I am embarrassed. I fell into the "fix metastability trap". To quote a German proverb: "Alter schuetzt vor Torheit nicht" (Age is no protection against stupidity).

So, before anybody starts experimenting: Three or more flip-flops with majority voting are no cure for metastability, they just protract the agony. And so do all sorts of other schemes. All of them! But, as Hal wrote, just waiting helps. And you do not have to wait very long. Clocking the synchronizer result at 300 MHz into a second flip-flop gives you the "wrong" result once in a billion years. ( and we can debate what is actually right or wrong ). The uncertainty of 0 or 1 is never the issue in metastability ( either answer is as good as the other), it is the unpredictable timing that is the bummer. Since that range of unpredictability (is that a word?) is statistically less than 2 ns for any reasonable probability, we can ignore metastability in all but the very fastest applications.
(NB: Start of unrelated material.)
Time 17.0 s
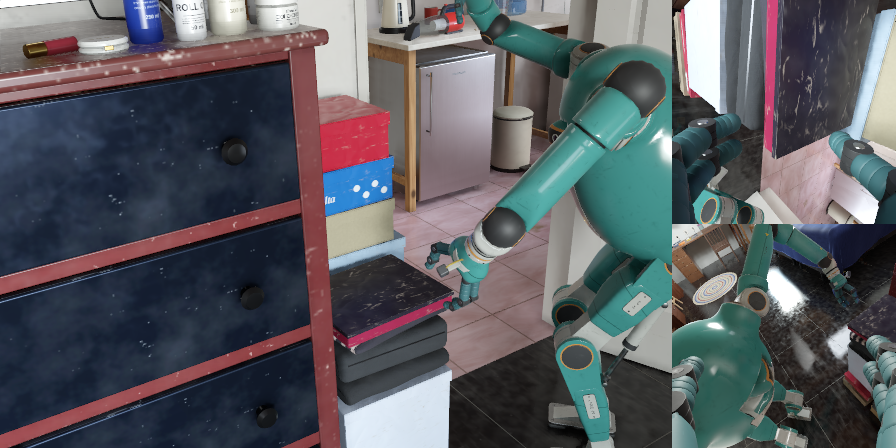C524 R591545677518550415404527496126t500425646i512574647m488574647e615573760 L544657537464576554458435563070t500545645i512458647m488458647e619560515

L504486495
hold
But we cannot fix it, not with voting, nor with hysteresis, nor with any other contraptions.

My thanks to Bob Perlman for kicking me in the shins. It's good to have friends. :-) Peter Alfke

Reply to
Peter Alfke

I proposed some time ago that injecting a high frequency signal into the FF feedback path would limit metastabilty maximum duration.

You drop a pin onto a table now and then it will land perfectly balanced on its point, how long it stays upright depends on how well it was balanced.

Vibrate the table and it will stay upright for less time.

Reply to
nospam

I don't think so.

This is another example of a "fix". They don't work. The only question is can you see why they don't work?

In this case, the vibrations will kick some pins that have started to fall back to the ballancing point.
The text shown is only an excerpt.